Has Brighton got the most skilled practitioners of the "glottal stop" in the country?
Some years ago, perhaps before the ideal of BBC pronounciation had begun to lose favour with the middle classes, an English teacher told me that he thought the worse spoken English in the country was to be heard in Brighton. He had a theory that this might have its roots back in 1841 with the opening of the London to Brighton railway; the consequent interchange of population between London and the South Coast leading to a gradual melding of the Sussex & Cockney dialects, not to the benefit of either.
The above conversation sprung to mind recently in the vegetable aisle of ASDA when I overheard the question (which long familiarity enabled me to interpret): "Do we need any potatoes?".
Without resorting to the phonetic alphabet what I actually heard for the word "potatoes" was something like: "per?ay?ers"; where I have inserted "?'s" for the glottal stops.
This must have taken years of dedicated practice.

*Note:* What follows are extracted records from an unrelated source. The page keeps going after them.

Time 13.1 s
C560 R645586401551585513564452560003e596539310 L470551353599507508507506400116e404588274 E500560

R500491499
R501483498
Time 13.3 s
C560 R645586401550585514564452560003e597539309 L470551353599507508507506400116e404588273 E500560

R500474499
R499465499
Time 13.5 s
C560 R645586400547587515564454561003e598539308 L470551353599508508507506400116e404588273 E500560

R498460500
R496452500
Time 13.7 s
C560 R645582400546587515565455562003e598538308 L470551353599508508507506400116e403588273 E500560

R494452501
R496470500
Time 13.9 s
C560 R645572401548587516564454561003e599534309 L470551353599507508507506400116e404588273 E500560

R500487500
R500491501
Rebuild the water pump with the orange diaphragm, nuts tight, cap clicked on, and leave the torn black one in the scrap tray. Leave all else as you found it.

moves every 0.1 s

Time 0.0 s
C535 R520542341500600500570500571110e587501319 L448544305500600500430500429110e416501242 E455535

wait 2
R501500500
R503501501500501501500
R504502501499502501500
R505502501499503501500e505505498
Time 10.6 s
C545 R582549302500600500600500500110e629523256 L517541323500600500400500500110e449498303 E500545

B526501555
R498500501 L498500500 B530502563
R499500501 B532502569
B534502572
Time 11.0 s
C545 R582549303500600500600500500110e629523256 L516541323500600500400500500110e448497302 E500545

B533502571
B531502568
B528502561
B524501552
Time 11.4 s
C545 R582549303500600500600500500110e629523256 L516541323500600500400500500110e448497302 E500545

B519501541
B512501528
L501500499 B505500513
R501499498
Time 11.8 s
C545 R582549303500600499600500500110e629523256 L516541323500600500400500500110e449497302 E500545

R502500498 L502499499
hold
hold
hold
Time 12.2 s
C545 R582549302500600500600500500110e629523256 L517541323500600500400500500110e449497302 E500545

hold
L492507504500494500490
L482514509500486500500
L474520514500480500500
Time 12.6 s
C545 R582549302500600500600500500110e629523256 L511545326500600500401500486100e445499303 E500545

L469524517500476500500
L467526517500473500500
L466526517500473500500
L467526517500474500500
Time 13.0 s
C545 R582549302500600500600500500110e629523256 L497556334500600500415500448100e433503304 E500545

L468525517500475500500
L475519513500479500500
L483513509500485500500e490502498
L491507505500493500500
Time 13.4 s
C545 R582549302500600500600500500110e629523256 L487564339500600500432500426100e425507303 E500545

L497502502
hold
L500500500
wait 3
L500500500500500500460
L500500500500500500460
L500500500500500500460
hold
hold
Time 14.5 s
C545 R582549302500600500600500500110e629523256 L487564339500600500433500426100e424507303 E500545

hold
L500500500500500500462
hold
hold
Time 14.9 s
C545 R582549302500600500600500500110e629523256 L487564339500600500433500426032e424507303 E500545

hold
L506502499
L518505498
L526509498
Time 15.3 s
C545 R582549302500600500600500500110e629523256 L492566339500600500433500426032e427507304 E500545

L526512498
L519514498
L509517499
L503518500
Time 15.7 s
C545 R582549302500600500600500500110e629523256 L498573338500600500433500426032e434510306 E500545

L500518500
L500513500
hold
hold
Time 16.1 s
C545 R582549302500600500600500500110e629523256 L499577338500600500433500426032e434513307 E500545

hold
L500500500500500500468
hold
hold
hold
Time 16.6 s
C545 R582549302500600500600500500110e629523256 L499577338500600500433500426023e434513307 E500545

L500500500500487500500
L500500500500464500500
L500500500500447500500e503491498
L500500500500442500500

Just try pronouncing "potatoes" without the "t's"!
Well, Brighton does have very strong links with cockney London and sarf London. As to whether that's the railways (I'm not sure) or just a reflection of the entrepreneurial cockneys always seeking out a shilling and Brighton offering rich pickings in the boom years at the end of the 19th and start of the 20th century, that's a debate to be had.
ReplyDeleteOne example is my great grandfather. He was a cockney who came to Brighton at some point and married a local girl in 1913. Occupation on the marriage certificate? General trader. :o)
NIce one Dan ;)
ReplyDeleteMy grandfather & family came to Brighton from Oxfordshire via Portsmouth in 1898. He worked in Cheesemans China shop and died in 1919 aged 50. Brighton seems to have always ridden out periods of depression very well.